But there are many reasons
Samsung has increased its costs for the purchase of single-chip systems for smartphones several times in recent years.
According to insider Revegnus, in the first three quarters of this year, Samsung spent almost $7 billion on this area, which is 10.4% more than in the same period last year. The growth is not very significant, however, for the entire 2021, only $4.8 billion was spent on these same tasks, for 2020 – 4.3 billion, and in 2019 the amount was only 2.3 billion.
But even Samsung budget phones now have normal performance.

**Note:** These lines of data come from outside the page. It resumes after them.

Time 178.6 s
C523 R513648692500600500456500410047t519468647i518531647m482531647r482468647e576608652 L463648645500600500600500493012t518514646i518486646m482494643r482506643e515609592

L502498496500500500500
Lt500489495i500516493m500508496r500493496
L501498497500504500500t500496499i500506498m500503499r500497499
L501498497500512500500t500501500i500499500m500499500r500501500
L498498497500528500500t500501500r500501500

Of course, a significant part of the growth is due to the constant rise in price of the flagship SoC Snapdragon 8. Let us recall that the Snapdragon 8 Gen 2 allegedly cost $160 at the start. In addition, we must add inflation and, in general, rising prices for semiconductor products.
Part of the increase in costs may be due to the fact that inexpensive Samsung devices have finally begun to receive completely normal platforms, and not SoCs that are head and shoulders inferior to competitors in the same price range.
It is also worth saying that rising platform costs are an additional incentive for Samsung to further develop its own Exynos SoCs.
Insider Revegnus was the first to publish a photo of the Samsung Galaxy Z Flip5 before its release, reported on the AMD GPU in the Exynos 1480 SoC, and also described the characteristics of the Exynos 2400, which were then confirmed in Geekbench software.